Non seulement la guerre est, on le sait depuis Lénine, la conséquence directe des contradictions de l’impérialisme agonisant, stade suprême du capitalisme (impérialisme qui cherche, dans sa crise structurelle, à écraser le développement de puissances comme la Chine ou la Russie), guerre que la « mondialisation » n’a jamais stoppée (et qu’elle a au contraire encouragée), mais la dépendance alimentaire ou énergétique des pays semi-colonisés du Sud induit forcément le développement d’énergies alternatives locales et de l’agroécologie durable, garantie d’autosuffisance alimentaire pour les peuples. Sur ces deux questions, l’Union Populaire de Jean-Luc Mélenchon est conséquente et visionnaire, moyennant sans doute des critiques de classe bien sûr, sur les voies et moyens de la « bifurcation » à engager, pendant que les EELV participent dans les faits au camp belliciste et impérialiste des zélateurs de l’Union Européenne et de l’OTAN.

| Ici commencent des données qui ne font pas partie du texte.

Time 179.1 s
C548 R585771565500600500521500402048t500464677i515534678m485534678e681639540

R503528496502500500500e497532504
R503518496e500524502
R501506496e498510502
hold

Réciproquement, et c’est peut être le plus important, pour répondre aux forces progressistes qui critiquent le « zèle écologiste » de la France Insoumise, la planification écologique représente concrètement les bases matérielles incontournables d’une véritable indépendance nationale et populaire, sans lesquelles aucune sortie de l’Union Européenne et de l’OTAN n’est possible au-delà de décrets formels et inapplicables, et ce même si les aspirations à en sortir (claires pour l’OTAN) sont encore légères, inavouées, ou largement insuffisantes concernant l’Union Européenne, à l’heure où le « plan B » de la France Insoumise 2017 de sortie de l’UE n’est en effet plus explicite.
La planification écologique est la trajectoire obligée d’une possible sortie de l’UE, quoiqu’en pense la FI elle-même, tout comme l’agroécologie fut dans les années 2000 la seule politique de survie face au blocus des États-Unis à Cuba, pionnière de l’écologie réelle (jamais saluée par EELV bien sûr) quoique sans l’avoir jamais clamé sur tous les toits.